Segundo Tatit (1997) tanto a surpresa quanto a espera necessitam de um equilíbrio entre o sujeito e o objeto. Se um objeto se apresenta numa velocidade muito grande, corre o risco de escapar do sujeito, pela perda de seus contornos e identificações. É o caso de alguns objetos de vanguarda artística, por exemplo, que de tão imprevisíveis nem chegam a ingressar no campo de percepção do espectador. Em contrapartida, na utilização de um ritmo lento demais é o sujeito que se perde do objeto, dele se desinteressando. (SOUSA, 2009, p.384)

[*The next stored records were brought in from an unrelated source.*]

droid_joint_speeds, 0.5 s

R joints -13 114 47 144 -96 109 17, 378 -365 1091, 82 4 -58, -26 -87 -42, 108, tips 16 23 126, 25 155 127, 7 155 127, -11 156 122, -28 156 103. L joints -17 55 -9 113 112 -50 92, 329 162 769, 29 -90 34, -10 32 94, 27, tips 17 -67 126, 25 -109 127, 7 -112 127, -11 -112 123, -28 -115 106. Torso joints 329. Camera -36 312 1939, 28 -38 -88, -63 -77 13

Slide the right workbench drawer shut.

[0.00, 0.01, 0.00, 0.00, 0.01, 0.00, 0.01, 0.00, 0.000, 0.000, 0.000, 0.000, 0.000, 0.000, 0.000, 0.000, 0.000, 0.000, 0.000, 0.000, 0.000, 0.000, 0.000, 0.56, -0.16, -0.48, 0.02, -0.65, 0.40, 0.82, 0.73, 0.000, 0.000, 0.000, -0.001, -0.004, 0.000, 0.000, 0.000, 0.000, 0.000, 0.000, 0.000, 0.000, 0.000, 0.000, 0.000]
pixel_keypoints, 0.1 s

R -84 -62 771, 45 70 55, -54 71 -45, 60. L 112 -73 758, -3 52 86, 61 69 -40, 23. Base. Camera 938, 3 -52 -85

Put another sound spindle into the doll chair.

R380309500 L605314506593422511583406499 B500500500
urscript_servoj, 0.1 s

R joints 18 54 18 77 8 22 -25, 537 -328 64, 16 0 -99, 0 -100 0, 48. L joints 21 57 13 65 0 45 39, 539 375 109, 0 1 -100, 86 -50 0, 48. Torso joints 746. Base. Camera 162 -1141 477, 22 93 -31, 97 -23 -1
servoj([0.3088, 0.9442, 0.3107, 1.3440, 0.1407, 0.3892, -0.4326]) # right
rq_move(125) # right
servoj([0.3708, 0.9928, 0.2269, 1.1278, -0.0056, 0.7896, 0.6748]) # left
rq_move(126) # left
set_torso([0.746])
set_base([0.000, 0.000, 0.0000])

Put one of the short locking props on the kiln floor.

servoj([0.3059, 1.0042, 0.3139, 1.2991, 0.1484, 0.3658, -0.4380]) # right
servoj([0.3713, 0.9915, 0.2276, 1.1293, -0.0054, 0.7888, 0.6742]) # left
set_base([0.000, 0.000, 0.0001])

Assim é que se, por um lado, a familiaridade com o espaço e o tempo, e as figuras que os povoam, contribui para aproximar o enunciado de HDM do telespectador, por outro lado, tais informações estão parcialmente encobertas pelo traço um tanto impreciso utilizado para desenhar atores e objetos em cena e pelo próprio caráter de síntese que tem uma abertura. Para exemplificar, tomemos a figura de um casal que segue pela estrada, ambos carregando trouxas na cabeça: depois de assistir à minissérie pode-se relacionar esse desenho à cena dos retirantes da seca. Antes, porém, é apenas um casal tipicamente rural, pois não há elementos figurativos suficientes para uma leitura precisa que leve à identificação dos retirantes.